Senyuman Jingga

*play the song


Tania's Pov

Aku berjalan lunglai memasuki gerbang sekolah. Seperti biasa, aku diantar Ayah yang sekalian berangkat kerja. Ketika aku berjalan menuju gedung sekolah yang jaraknya lumayan dari pintu gerbang, sebuah mobil Jazz hitam menepi di sampingku dan membuat langkahku terhenti.

Seseorang membuka jendela dan memanggilku, ternyata ia ialah Kak Retta yang tengah duduk di jok kanan bersama Kak Jingga yang ada di balik kemudi, pasti ini mobilnya Kak Jingga. "Hi Dek, kok sendirian aja?"

"Hehe iya Kak Retta, td dianter sama Ayah sampe depan doang," jawabku dengan cengiran yang sedikit aku paksakan.

"Oalaah, yaudah kalo gitu. Nanti aku wa kamu ya, see you Ketan," sahut Kak Retta ramah seperti biasa dengan Kak Jingga yang tak bergeming apa-apa. Itu senior jutek kenapa mukanya datar banget sih? Kalah deh tuh theory flat earth sama flat-nya muka dia.

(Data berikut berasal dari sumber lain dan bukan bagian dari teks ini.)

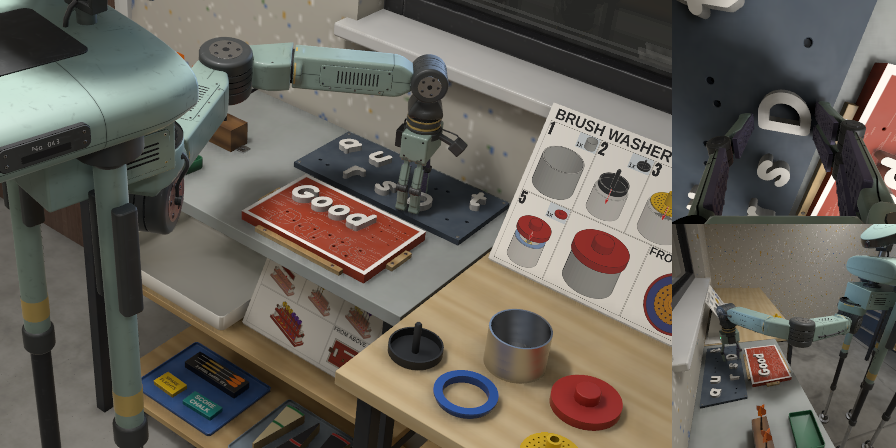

Aku menaiki anak tangga satu persatu dengan malas. Entah kenapa sejak kemarin sore mood ku jadi berantakan gini.

Sesampainya di kelas aku langsung menaruh tas dan ikut bergabung dengan Uben, Sassya, dan Indira yang sedang ngobrol-ngobrol di depan.

"Oitt, si Dhea mana Ben?"

"Deuh lo kayak gak tau tuh anak aja ceu, dia pasti telat deh kan hari ini gak ada pr. Jadi gak ada alasan buat dia untuk datang pagi ke sekolah," sahut Uben.

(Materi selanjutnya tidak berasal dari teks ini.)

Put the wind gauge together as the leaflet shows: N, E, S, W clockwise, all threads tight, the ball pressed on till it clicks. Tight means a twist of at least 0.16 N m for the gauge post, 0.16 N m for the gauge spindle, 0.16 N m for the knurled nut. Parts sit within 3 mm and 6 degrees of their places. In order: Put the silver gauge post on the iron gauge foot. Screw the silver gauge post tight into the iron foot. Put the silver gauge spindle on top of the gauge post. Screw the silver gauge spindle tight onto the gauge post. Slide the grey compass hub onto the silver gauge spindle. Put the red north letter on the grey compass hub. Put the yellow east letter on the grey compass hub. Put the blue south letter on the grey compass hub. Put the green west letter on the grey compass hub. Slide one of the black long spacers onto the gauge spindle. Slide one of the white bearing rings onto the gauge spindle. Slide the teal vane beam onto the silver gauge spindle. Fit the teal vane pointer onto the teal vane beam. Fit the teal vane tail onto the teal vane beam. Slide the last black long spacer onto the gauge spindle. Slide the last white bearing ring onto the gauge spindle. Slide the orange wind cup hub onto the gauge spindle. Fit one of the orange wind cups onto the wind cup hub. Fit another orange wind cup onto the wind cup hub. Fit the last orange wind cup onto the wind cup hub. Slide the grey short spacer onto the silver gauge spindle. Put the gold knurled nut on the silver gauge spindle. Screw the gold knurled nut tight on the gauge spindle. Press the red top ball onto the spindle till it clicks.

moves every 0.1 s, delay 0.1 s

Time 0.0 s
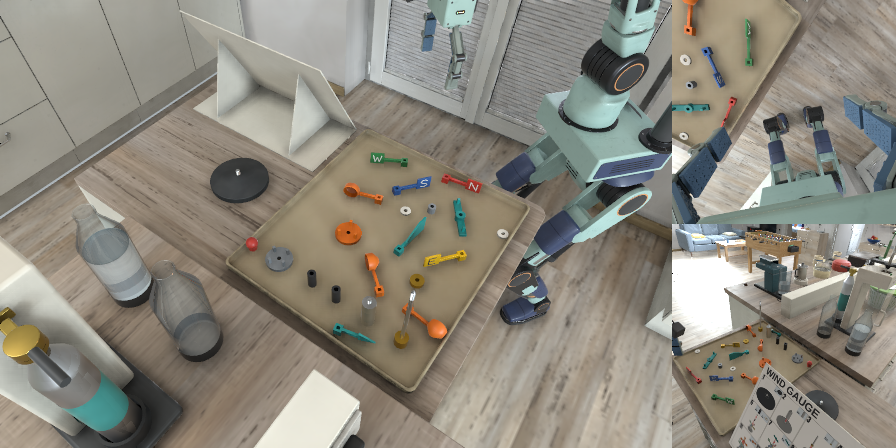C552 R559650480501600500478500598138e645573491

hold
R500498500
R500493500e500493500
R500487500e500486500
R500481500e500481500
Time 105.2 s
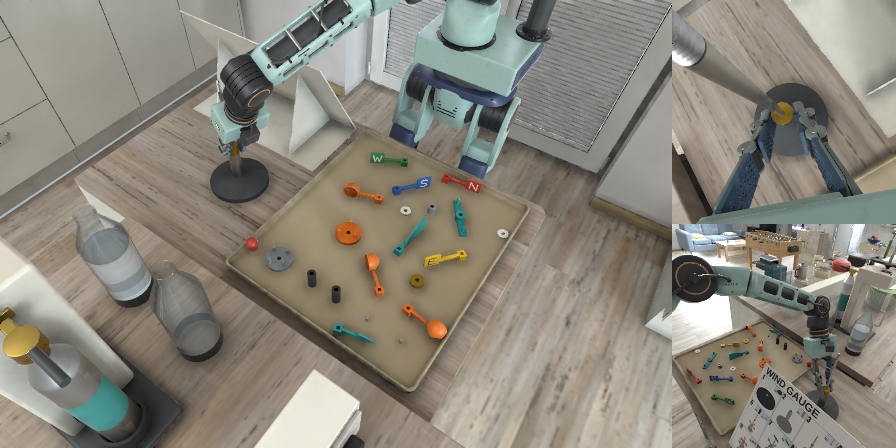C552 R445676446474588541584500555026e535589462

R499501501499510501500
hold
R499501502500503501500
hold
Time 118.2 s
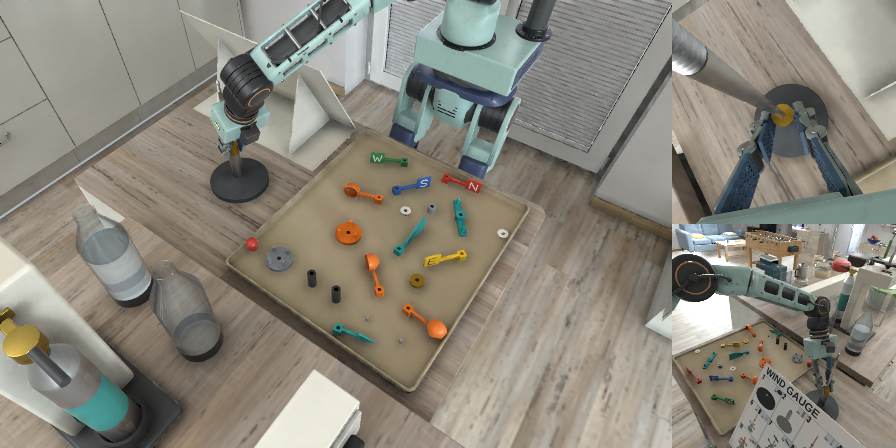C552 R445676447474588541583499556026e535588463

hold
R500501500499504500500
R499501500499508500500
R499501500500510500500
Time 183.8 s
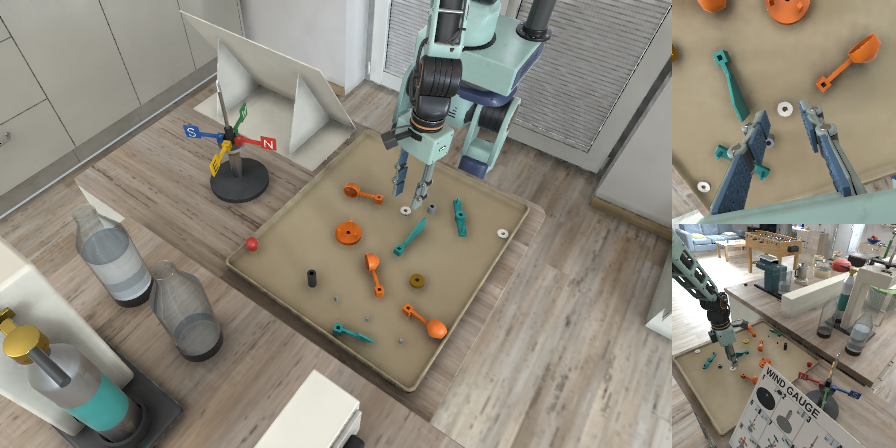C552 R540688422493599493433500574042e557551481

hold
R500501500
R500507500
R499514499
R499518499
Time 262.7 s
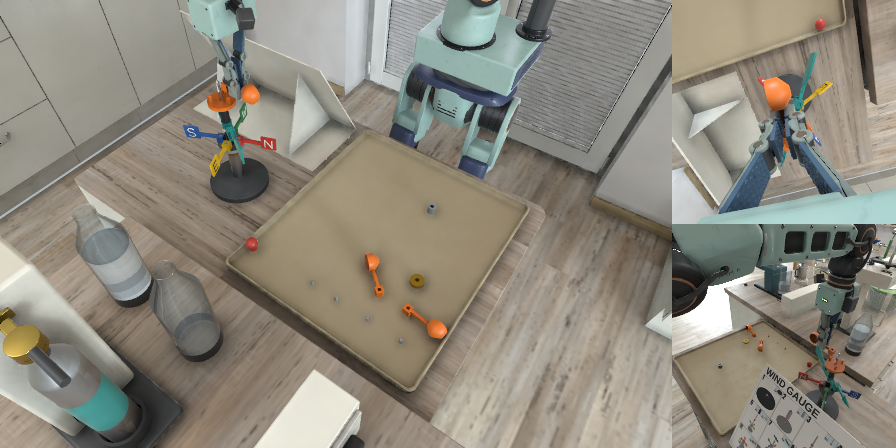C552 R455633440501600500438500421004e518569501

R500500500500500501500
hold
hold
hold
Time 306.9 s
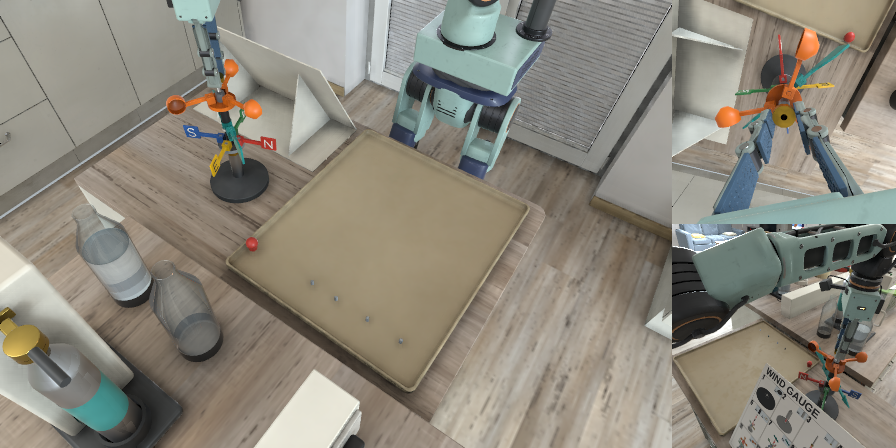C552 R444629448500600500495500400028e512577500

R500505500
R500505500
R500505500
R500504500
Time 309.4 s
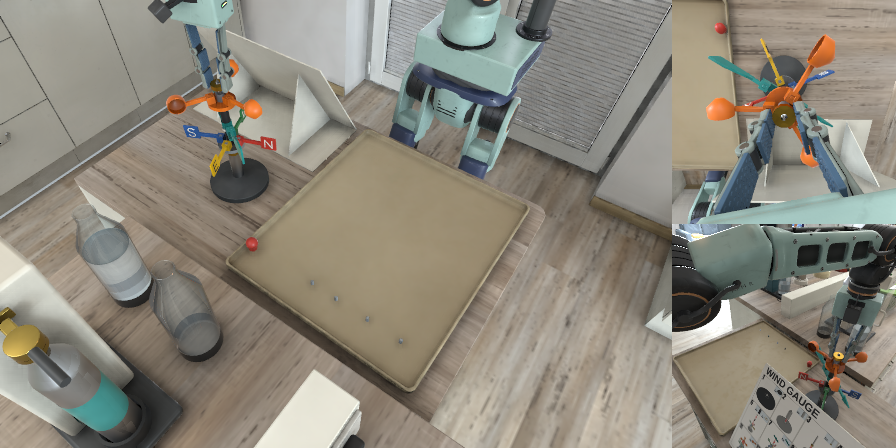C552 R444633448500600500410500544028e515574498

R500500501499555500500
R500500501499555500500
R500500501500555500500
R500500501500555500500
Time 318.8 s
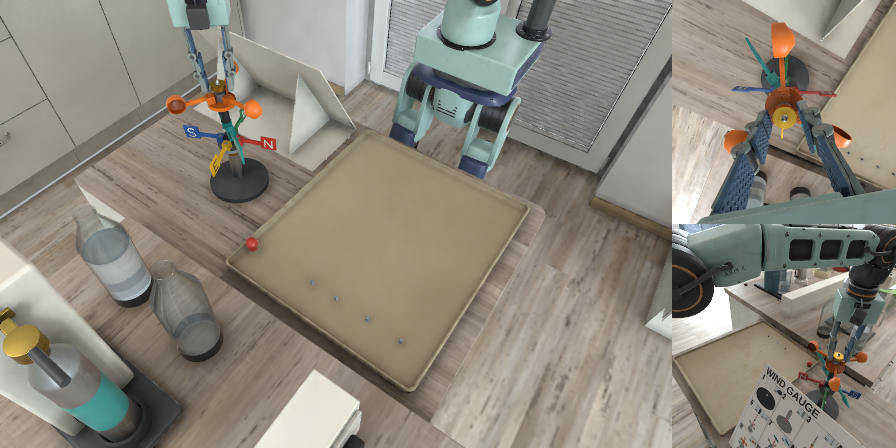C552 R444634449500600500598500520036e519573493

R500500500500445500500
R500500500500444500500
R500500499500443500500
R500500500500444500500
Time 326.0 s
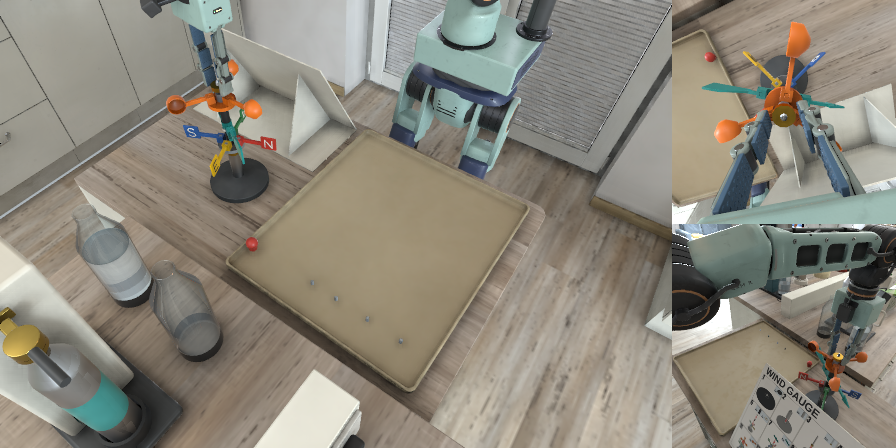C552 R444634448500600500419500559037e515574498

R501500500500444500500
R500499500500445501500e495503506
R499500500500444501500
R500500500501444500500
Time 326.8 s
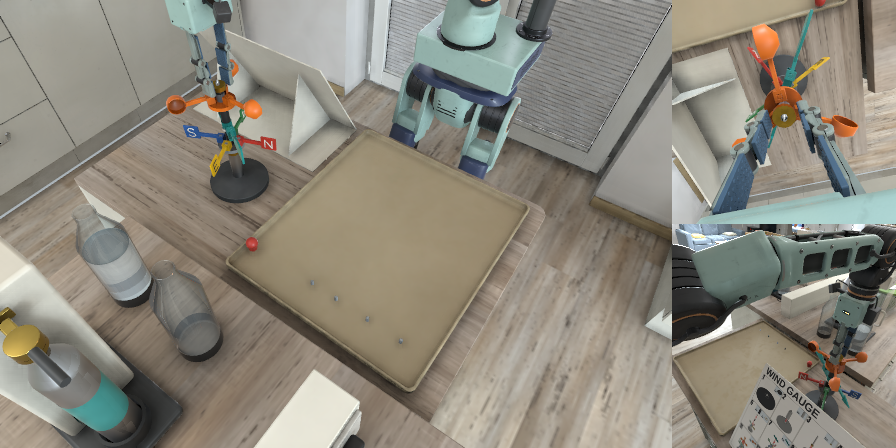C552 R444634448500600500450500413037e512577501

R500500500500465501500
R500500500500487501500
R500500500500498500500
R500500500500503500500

"Haha iyaa bener juga yah," sahutku.

Aku pun ikut mendengarkan cerita Indira yang katanya kemarin diajak pulang bareng sama Kak Yudha. Kilatan mata Sassya dan Uben sangat excited mendengar cerita Indi. Ketika aku membalikan tubuh melihat ke arah parkiran, perasaan gak enak itu singgah lagi di hatiku.

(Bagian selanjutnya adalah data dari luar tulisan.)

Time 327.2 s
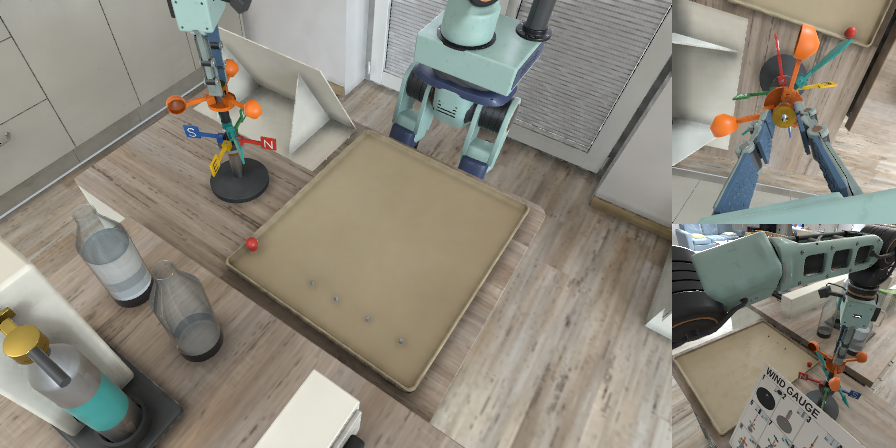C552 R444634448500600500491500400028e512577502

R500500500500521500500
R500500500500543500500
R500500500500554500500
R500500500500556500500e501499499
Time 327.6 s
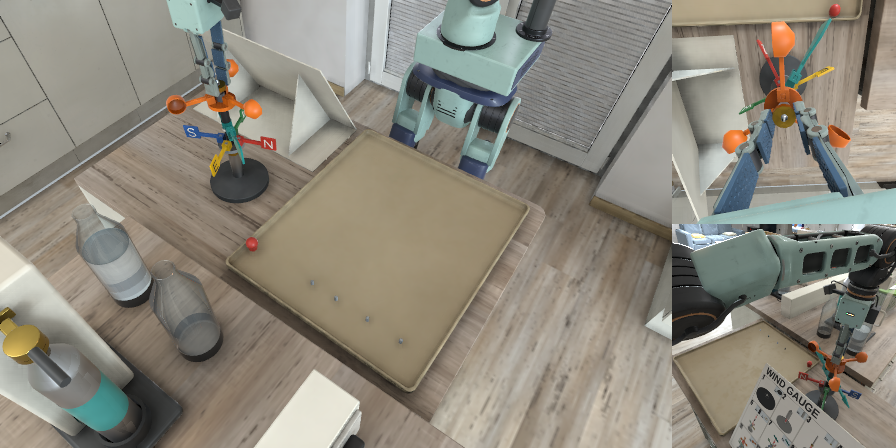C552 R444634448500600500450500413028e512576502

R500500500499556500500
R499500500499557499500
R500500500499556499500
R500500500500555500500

Aku melihat dengan jelas Kak Jingga yang sedang membantu Kak Retta berjalan dengan merangkulnya. Sepertinya kaki Kak Retta masih dibalut perban karena ia mengenakan sandal bukan sepatu.

Aku pun hanya bisa menghela nafas melihat pemandangan itu. Dan aku semakin yakin kalau Kak Retta pasti punya suatu hubungan spesial dengan Kak Jingga. "Pasti mereka sahabatan dari kecil deh," gumamku pelan.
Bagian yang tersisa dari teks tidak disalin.